Der kleine Purps fand es für angemessen, sich noch etwas zu sträuben. »Ein delikater Auftrag«, murmelte er.

»Delikat hin, delikat her! Du gehst und damit ist es abgemacht.«

»Na, wie du willst, ich meinte nur bloß …«

»Du hast nichts zu meinen, das merke dir ein für allemal.«

»Gut, gut«, und unser Bekannter rieb sich wieder stillvergnügt die Hände.

Am anderen Tag trabte der Vater Thereses mit einer Eile, als ob er eine Staatsdepesche von größter Wichtigkeit zu befördern hätte, die Müllerstraße hinunter. Sein gutmütiges Gesicht war in ein höchst befriedigendes Lächeln gehüllt, aus welchem eine versteckte Pfiffigkeit hervorblickte. In der Steinstraße Nr. 16 angekommen, stand er einen Augenblick still, um Atem zu schöpfen.

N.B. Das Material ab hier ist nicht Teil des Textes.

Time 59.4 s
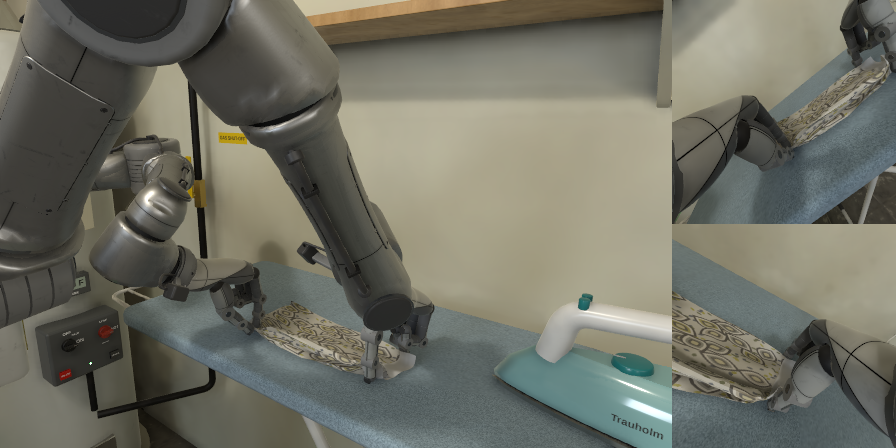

Dann betrat er den Hof und kletterte sehr behände die ihm wohlbekannten drei steilen Treppen hinauf.

»Hurrah!«, rief er, in das Zimmer Heidenreichs stürzend und seine Mütze schwenkend. »Hurrah, die Schlacht ist gewonnen!«

»Der Friede jedoch noch nicht abgeschlossen«, erwiderte dieser lachend, »inzwischen präsentiere ich Ihnen aber als Grundsage für denselben hier meine Anstellung als Gerichsaktuar.«

Purps machte einen Sprung, der als ein Salto mortale gelten konnte. »So steht also Eurer Verbindung, meine Kinder, nichts mehr im Wege!«

»Wie, also auch die Gnädige aus dem Ministerium, die Tochter des Geheimen Kanzleirats Piepenmeier hätte sich bekehrt?«

»Piepenmeier hin, Piepenmeier her«, tönte unser Bekannter lachend, »der Vetter aus Amerika ist endlich angelangt.«

»Mein Pate?«

»Ja, ja, und er besteht darauf, dass er Sie zum Erben einsetzen will.«

»Nun, und das hat wieder zur Folge gehabt?«, fragte Heidenreich lachend.

»Dass mein Feldwebel plötzlich anderen Sinnes geworden ist«, ergänzte Purps, ebenfalls in ein Gelächter ausbrechend. »Er schickt mich jetzt hierher und lässt Frieden und Versöhnung anbieten.«

»Beides sei bewilligt«, antwortete der junge Mann humoristisch.

»Der Vetter besteht darauf, dass die Verlobung schon am nächsten Sonntag gefeiert werden soll.«

»Werde mich pünktlich einfinden«, prustete lachend der neue Aktuar hervor.

»Diesmal habe ich mir den Rücken gedeckt«, bemerkte der kleine Mann, sich sehr vergnügt die Hände reibend. »Vetter Larsen übernimmt alle Verantwortlichkeit.«

»Er erschien noch gerade zur rechten Zeit, nicht wahr, Papa?«

»Ei ja, die Sachen standen schlimm genug.«

Purps trabte, nachdem er sich in dieser Weise seines Auftrages entledigt hatte, wieder zur Müllerstraße zurück und stattete Bericht ab.

»Ich füge mich der Notwendigkeit«, sagte die böse Frau mit einem neidischen Gesicht, »die halbe Million gebührt uns eigentlich und ein alter schäbiger Filz bleibt der Vetter doch immer, denn bis jetzt hat er mir nicht einmal ein Geschenk angeboten.«

»Das kommt gewiss noch nach«, antwortete Purps mit einem boshaften Blick, »ganz leer wirst du auf keinen Fall ausgehen. Wer weiß, was dir noch für eine Überraschung vorbehalten ist.«

Die Anstalten waren so getroffen, dass mit der Verlobung gleichzeitig das dreimalige Aufgebot in der Kirche erfolgen sollte.